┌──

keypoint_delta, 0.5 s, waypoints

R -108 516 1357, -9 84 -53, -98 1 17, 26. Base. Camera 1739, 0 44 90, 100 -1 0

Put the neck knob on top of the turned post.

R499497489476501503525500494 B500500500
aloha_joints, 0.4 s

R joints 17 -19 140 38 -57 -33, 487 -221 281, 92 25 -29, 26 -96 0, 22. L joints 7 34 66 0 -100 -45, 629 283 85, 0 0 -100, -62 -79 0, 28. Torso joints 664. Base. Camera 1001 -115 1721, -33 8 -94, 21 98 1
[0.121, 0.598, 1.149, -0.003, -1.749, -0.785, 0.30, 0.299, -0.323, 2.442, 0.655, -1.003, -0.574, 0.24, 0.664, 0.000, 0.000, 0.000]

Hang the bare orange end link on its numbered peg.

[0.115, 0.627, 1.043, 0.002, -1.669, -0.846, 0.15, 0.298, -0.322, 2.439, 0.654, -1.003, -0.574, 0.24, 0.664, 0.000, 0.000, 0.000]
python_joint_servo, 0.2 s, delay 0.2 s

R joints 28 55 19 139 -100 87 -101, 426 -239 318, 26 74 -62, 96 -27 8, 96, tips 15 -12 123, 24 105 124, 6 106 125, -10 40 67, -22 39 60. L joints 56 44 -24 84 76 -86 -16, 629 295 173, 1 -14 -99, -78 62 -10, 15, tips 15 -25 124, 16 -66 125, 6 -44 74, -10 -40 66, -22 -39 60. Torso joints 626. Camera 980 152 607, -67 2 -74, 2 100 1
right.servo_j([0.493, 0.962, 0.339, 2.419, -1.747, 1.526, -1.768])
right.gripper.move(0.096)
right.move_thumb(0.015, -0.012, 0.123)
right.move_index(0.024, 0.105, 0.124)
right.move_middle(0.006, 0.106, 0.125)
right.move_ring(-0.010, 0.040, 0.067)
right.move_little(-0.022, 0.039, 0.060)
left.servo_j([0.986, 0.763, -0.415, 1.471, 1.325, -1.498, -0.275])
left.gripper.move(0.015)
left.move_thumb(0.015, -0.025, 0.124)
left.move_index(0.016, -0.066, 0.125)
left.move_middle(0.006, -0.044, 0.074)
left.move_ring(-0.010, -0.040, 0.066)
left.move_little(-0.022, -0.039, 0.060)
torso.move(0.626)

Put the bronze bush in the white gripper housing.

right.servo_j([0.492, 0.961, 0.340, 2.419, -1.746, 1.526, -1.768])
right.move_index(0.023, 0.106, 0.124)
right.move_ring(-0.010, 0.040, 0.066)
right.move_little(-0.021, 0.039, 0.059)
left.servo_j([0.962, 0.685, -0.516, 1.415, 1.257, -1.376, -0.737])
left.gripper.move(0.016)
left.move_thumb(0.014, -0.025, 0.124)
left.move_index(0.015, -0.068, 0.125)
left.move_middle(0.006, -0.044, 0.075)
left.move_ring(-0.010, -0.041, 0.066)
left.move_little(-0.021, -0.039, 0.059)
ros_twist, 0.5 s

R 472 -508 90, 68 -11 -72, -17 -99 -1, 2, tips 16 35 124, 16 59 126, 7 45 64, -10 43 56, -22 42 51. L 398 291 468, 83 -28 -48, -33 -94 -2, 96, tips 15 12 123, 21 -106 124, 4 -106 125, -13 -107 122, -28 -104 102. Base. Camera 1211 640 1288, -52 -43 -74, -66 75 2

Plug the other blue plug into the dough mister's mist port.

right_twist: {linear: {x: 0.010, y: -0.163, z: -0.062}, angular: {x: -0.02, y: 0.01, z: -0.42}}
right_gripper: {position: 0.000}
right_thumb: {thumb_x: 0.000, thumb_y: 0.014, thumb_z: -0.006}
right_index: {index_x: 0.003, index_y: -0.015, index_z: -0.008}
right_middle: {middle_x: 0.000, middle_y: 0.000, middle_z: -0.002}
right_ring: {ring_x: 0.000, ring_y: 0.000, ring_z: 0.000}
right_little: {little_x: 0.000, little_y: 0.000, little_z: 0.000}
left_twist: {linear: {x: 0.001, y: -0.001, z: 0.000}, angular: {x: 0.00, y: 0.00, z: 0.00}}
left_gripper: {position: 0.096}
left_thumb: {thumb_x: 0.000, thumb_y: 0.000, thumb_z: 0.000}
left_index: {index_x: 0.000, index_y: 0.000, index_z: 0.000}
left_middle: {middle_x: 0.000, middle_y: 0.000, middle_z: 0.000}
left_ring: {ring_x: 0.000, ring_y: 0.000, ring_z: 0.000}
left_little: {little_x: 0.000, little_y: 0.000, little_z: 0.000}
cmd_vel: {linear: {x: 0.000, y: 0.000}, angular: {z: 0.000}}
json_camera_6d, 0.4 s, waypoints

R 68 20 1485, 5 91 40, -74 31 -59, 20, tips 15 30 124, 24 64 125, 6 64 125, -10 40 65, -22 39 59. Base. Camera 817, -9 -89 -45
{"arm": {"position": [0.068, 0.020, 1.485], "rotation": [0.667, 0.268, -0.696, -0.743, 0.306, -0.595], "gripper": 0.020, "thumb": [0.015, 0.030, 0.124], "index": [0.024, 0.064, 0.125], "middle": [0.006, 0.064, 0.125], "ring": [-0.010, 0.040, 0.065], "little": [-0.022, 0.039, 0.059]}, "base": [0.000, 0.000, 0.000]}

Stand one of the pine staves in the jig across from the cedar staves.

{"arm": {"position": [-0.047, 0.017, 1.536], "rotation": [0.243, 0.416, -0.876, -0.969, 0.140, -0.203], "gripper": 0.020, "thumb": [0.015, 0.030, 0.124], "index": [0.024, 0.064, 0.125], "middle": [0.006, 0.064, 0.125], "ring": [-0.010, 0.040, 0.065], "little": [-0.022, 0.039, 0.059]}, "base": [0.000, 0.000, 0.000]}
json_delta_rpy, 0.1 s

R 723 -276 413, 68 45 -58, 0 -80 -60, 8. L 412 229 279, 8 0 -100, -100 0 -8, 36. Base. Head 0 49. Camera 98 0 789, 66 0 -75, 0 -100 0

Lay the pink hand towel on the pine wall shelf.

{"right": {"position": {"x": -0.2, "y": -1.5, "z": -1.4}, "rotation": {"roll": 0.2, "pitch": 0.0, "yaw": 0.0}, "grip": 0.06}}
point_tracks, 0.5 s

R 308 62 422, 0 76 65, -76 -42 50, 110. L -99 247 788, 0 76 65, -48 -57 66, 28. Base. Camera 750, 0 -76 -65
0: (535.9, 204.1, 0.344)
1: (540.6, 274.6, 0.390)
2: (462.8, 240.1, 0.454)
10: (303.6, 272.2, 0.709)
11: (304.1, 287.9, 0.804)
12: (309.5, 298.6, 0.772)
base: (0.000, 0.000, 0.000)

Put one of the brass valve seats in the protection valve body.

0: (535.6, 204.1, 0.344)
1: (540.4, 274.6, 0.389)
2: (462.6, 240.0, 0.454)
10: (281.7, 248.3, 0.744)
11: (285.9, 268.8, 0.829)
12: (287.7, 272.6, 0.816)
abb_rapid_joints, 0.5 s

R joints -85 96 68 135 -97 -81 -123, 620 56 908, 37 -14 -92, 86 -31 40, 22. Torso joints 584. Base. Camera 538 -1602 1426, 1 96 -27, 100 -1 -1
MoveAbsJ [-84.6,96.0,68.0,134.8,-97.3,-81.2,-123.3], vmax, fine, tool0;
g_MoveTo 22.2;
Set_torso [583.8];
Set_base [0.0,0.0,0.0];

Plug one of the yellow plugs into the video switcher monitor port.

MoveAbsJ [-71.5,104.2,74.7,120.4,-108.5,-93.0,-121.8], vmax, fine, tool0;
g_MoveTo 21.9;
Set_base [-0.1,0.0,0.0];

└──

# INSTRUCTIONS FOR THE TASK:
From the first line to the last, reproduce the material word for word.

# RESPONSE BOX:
keypoint_delta, 0.5 s, waypoints

R -108 516 1357, -9 84 -53, -98 1 17, 26. Base. Camera 1739, 0 44 90, 100 -1 0

Put the neck knob on top of the turned post.

R499497489476501503525500494 B500500500
aloha_joints, 0.4 s

R joints 17 -19 140 38 -57 -33, 487 -221 281, 92 25 -29, 26 -96 0, 22. L joints 7 34 66 0 -100 -45, 629 283 85, 0 0 -100, -62 -79 0, 28. Torso joints 664. Base. Camera 1001 -115 1721, -33 8 -94, 21 98 1
[0.121, 0.598, 1.149, -0.003, -1.749, -0.785, 0.30, 0.299, -0.323, 2.442, 0.655, -1.003, -0.574, 0.24, 0.664, 0.000, 0.000, 0.000]

Hang the bare orange end link on its numbered peg.

[0.115, 0.627, 1.043, 0.002, -1.669, -0.846, 0.15, 0.298, -0.322, 2.439, 0.654, -1.003, -0.574, 0.24, 0.664, 0.000, 0.000, 0.000]
python_joint_servo, 0.2 s, delay 0.2 s

R joints 28 55 19 139 -100 87 -101, 426 -239 318, 26 74 -62, 96 -27 8, 96, tips 15 -12 123, 24 105 124, 6 106 125, -10 40 67, -22 39 60. L joints 56 44 -24 84 76 -86 -16, 629 295 173, 1 -14 -99, -78 62 -10, 15, tips 15 -25 124, 16 -66 125, 6 -44 74, -10 -40 66, -22 -39 60. Torso joints 626. Camera 980 152 607, -67 2 -74, 2 100 1
right.servo_j([0.493, 0.962, 0.339, 2.419, -1.747, 1.526, -1.768])
right.gripper.move(0.096)
right.move_thumb(0.015, -0.012, 0.123)
right.move_index(0.024, 0.105, 0.124)
right.move_middle(0.006, 0.106, 0.125)
right.move_ring(-0.010, 0.040, 0.067)
right.move_little(-0.022, 0.039, 0.060)
left.servo_j([0.986, 0.763, -0.415, 1.471, 1.325, -1.498, -0.275])
left.gripper.move(0.015)
left.move_thumb(0.015, -0.025, 0.124)
left.move_index(0.016, -0.066, 0.125)
left.move_middle(0.006, -0.044, 0.074)
left.move_ring(-0.010, -0.040, 0.066)
left.move_little(-0.022, -0.039, 0.060)
torso.move(0.626)

Put the bronze bush in the white gripper housing.

right.servo_j([0.492, 0.961, 0.340, 2.419, -1.746, 1.526, -1.768])
right.move_index(0.023, 0.106, 0.124)
right.move_ring(-0.010, 0.040, 0.066)
right.move_little(-0.021, 0.039, 0.059)
left.servo_j([0.962, 0.685, -0.516, 1.415, 1.257, -1.376, -0.737])
left.gripper.move(0.016)
left.move_thumb(0.014, -0.025, 0.124)
left.move_index(0.015, -0.068, 0.125)
left.move_middle(0.006, -0.044, 0.075)
left.move_ring(-0.010, -0.041, 0.066)
left.move_little(-0.021, -0.039, 0.059)
ros_twist, 0.5 s

R 472 -508 90, 68 -11 -72, -17 -99 -1, 2, tips 16 35 124, 16 59 126, 7 45 64, -10 43 56, -22 42 51. L 398 291 468, 83 -28 -48, -33 -94 -2, 96, tips 15 12 123, 21 -106 124, 4 -106 125, -13 -107 122, -28 -104 102. Base. Camera 1211 640 1288, -52 -43 -74, -66 75 2

Plug the other blue plug into the dough mister's mist port.

right_twist: {linear: {x: 0.010, y: -0.163, z: -0.062}, angular: {x: -0.02, y: 0.01, z: -0.42}}
right_gripper: {position: 0.000}
right_thumb: {thumb_x: 0.000, thumb_y: 0.014, thumb_z: -0.006}
right_index: {index_x: 0.003, index_y: -0.015, index_z: -0.008}
right_middle: {middle_x: 0.000, middle_y: 0.000, middle_z: -0.002}
right_ring: {ring_x: 0.000, ring_y: 0.000, ring_z: 0.000}
right_little: {little_x: 0.000, little_y: 0.000, little_z: 0.000}
left_twist: {linear: {x: 0.001, y: -0.001, z: 0.000}, angular: {x: 0.00, y: 0.00, z: 0.00}}
left_gripper: {position: 0.096}
left_thumb: {thumb_x: 0.000, thumb_y: 0.000, thumb_z: 0.000}
left_index: {index_x: 0.000, index_y: 0.000, index_z: 0.000}
left_middle: {middle_x: 0.000, middle_y: 0.000, middle_z: 0.000}
left_ring: {ring_x: 0.000, ring_y: 0.000, ring_z: 0.000}
left_little: {little_x: 0.000, little_y: 0.000, little_z: 0.000}
cmd_vel: {linear: {x: 0.000, y: 0.000}, angular: {z: 0.000}}
json_camera_6d, 0.4 s, waypoints

R 68 20 1485, 5 91 40, -74 31 -59, 20, tips 15 30 124, 24 64 125, 6 64 125, -10 40 65, -22 39 59. Base. Camera 817, -9 -89 -45
{"arm": {"position": [0.068, 0.020, 1.485], "rotation": [0.667, 0.268, -0.696, -0.743, 0.306, -0.595], "gripper": 0.020, "thumb": [0.015, 0.030, 0.124], "index": [0.024, 0.064, 0.125], "middle": [0.006, 0.064, 0.125], "ring": [-0.010, 0.040, 0.065], "little": [-0.022, 0.039, 0.059]}, "base": [0.000, 0.000, 0.000]}

Stand one of the pine staves in the jig across from the cedar staves.

{"arm": {"position": [-0.047, 0.017, 1.536], "rotation": [0.243, 0.416, -0.876, -0.969, 0.140, -0.203], "gripper": 0.020, "thumb": [0.015, 0.030, 0.124], "index": [0.024, 0.064, 0.125], "middle": [0.006, 0.064, 0.125], "ring": [-0.010, 0.040, 0.065], "little": [-0.022, 0.039, 0.059]}, "base": [0.000, 0.000, 0.000]}
json_delta_rpy, 0.1 s

R 723 -276 413, 68 45 -58, 0 -80 -60, 8. L 412 229 279, 8 0 -100, -100 0 -8, 36. Base. Head 0 49. Camera 98 0 789, 66 0 -75, 0 -100 0

Lay the pink hand towel on the pine wall shelf.

{"right": {"position": {"x": -0.2, "y": -1.5, "z": -1.4}, "rotation": {"roll": 0.2, "pitch": 0.0, "yaw": 0.0}, "grip": 0.06}}
point_tracks, 0.5 s

R 308 62 422, 0 76 65, -76 -42 50, 110. L -99 247 788, 0 76 65, -48 -57 66, 28. Base. Camera 750, 0 -76 -65
0: (535.9, 204.1, 0.344)
1: (540.6, 274.6, 0.390)
2: (462.8, 240.1, 0.454)
10: (303.6, 272.2, 0.709)
11: (304.1, 287.9, 0.804)
12: (309.5, 298.6, 0.772)
base: (0.000, 0.000, 0.000)

Put one of the brass valve seats in the protection valve body.

0: (535.6, 204.1, 0.344)
1: (540.4, 274.6, 0.389)
2: (462.6, 240.0, 0.454)
10: (281.7, 248.3, 0.744)
11: (285.9, 268.8, 0.829)
12: (287.7, 272.6, 0.816)
abb_rapid_joints, 0.5 s

R joints -85 96 68 135 -97 -81 -123, 620 56 908, 37 -14 -92, 86 -31 40, 22. Torso joints 584. Base. Camera 538 -1602 1426, 1 96 -27, 100 -1 -1
MoveAbsJ [-84.6,96.0,68.0,134.8,-97.3,-81.2,-123.3], vmax, fine, tool0;
g_MoveTo 22.2;
Set_torso [583.8];
Set_base [0.0,0.0,0.0];

Plug one of the yellow plugs into the video switcher monitor port.

MoveAbsJ [-71.5,104.2,74.7,120.4,-108.5,-93.0,-121.8], vmax, fine, tool0;
g_MoveTo 21.9;
Set_base [-0.1,0.0,0.0];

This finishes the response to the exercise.